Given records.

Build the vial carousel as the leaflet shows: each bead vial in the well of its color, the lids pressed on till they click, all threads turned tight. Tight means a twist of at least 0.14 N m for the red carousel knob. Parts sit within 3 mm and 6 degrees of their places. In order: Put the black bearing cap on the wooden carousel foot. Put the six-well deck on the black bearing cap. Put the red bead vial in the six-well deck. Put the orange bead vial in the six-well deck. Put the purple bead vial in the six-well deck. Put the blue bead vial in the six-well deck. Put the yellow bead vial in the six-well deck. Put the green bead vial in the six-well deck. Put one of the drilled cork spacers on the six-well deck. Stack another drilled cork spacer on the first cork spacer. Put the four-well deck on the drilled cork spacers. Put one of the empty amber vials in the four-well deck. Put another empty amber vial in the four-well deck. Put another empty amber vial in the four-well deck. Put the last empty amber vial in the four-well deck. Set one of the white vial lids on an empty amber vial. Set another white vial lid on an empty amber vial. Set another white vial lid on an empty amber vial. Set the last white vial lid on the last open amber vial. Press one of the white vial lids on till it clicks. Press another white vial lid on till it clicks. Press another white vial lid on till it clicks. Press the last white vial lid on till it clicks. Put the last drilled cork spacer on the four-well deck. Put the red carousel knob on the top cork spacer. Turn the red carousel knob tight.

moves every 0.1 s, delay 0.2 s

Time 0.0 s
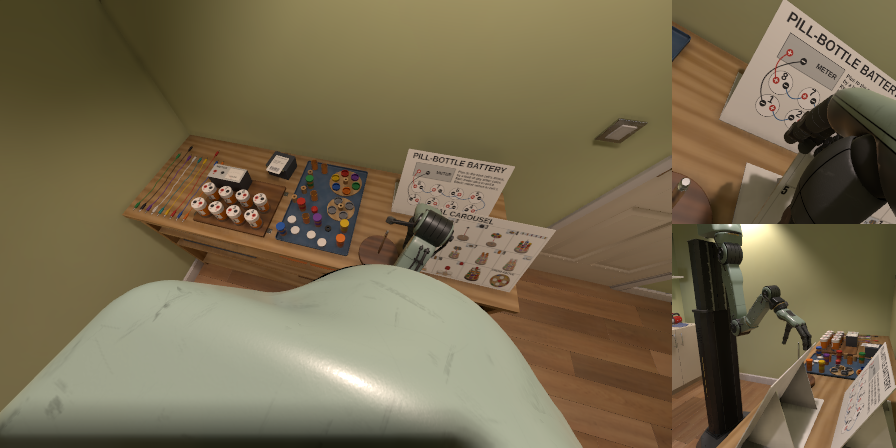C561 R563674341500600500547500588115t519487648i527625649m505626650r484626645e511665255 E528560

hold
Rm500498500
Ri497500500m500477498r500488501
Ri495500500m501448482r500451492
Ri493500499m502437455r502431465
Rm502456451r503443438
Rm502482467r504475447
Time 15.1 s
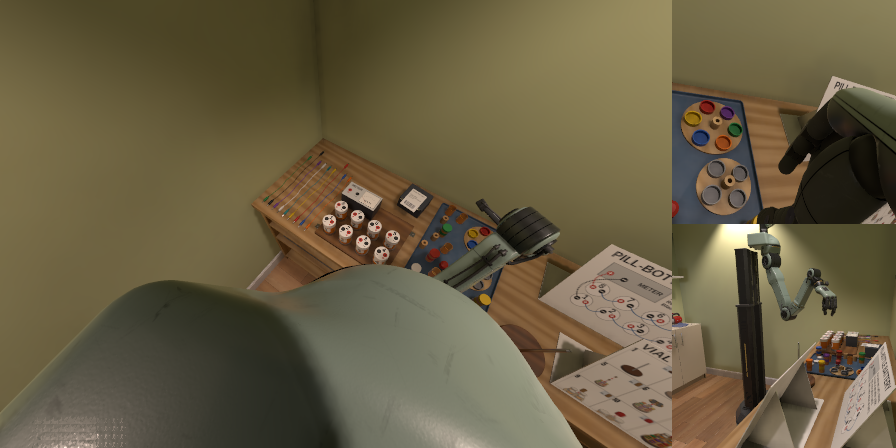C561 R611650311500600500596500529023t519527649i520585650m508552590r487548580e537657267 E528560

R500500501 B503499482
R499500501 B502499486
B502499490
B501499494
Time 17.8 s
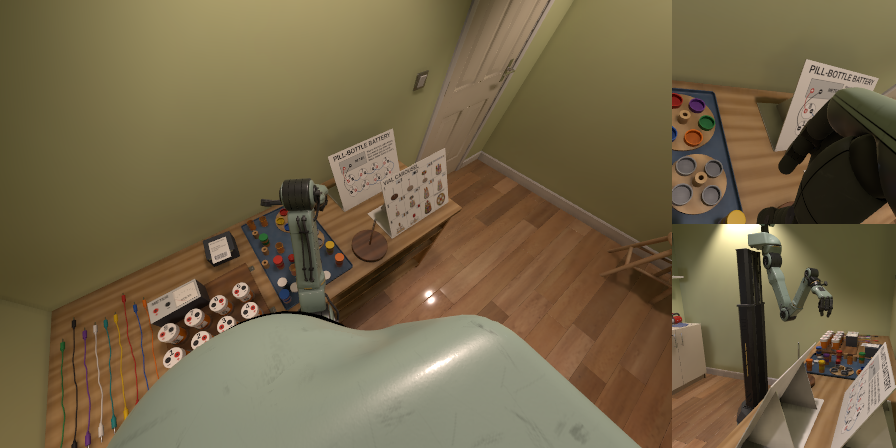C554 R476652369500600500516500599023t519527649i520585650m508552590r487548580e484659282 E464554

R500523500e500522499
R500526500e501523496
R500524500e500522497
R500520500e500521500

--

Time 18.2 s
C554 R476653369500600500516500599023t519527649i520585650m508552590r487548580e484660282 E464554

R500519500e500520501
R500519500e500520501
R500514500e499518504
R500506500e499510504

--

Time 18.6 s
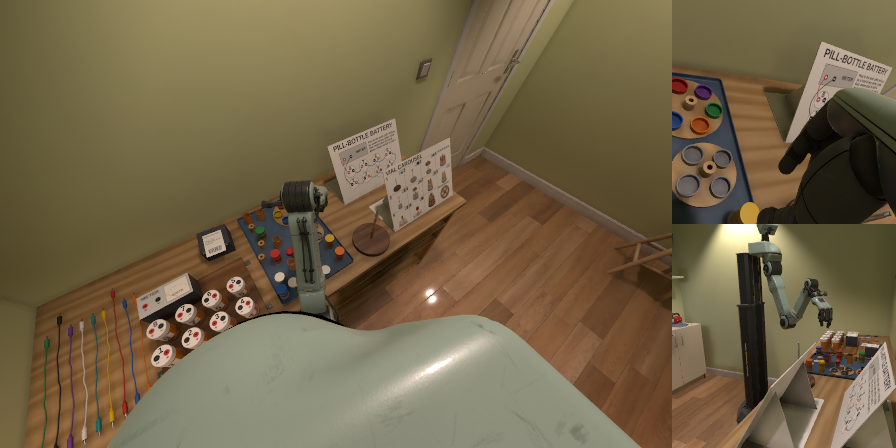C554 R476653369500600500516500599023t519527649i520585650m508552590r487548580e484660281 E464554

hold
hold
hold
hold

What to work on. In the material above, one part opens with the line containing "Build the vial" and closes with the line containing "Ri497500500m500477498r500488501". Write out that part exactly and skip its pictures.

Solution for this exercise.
Build the vial carousel as the leaflet shows: each bead vial in the well of its color, the lids pressed on till they click, all threads turned tight. Tight means a twist of at least 0.14 N m for the red carousel knob. Parts sit within 3 mm and 6 degrees of their places. In order: Put the black bearing cap on the wooden carousel foot. Put the six-well deck on the black bearing cap. Put the red bead vial in the six-well deck. Put the orange bead vial in the six-well deck. Put the purple bead vial in the six-well deck. Put the blue bead vial in the six-well deck. Put the yellow bead vial in the six-well deck. Put the green bead vial in the six-well deck. Put one of the drilled cork spacers on the six-well deck. Stack another drilled cork spacer on the first cork spacer. Put the four-well deck on the drilled cork spacers. Put one of the empty amber vials in the four-well deck. Put another empty amber vial in the four-well deck. Put another empty amber vial in the four-well deck. Put the last empty amber vial in the four-well deck. Set one of the white vial lids on an empty amber vial. Set another white vial lid on an empty amber vial. Set another white vial lid on an empty amber vial. Set the last white vial lid on the last open amber vial. Press one of the white vial lids on till it clicks. Press another white vial lid on till it clicks. Press another white vial lid on till it clicks. Press the last white vial lid on till it clicks. Put the last drilled cork spacer on the four-well deck. Put the red carousel knob on the top cork spacer. Turn the red carousel knob tight.

moves every 0.1 s, delay 0.2 s

Time 0.0 s
C561 R563674341500600500547500588115t519487648i527625649m505626650r484626645e511665255 E528560

hold
Rm500498500
Ri497500500m500477498r500488501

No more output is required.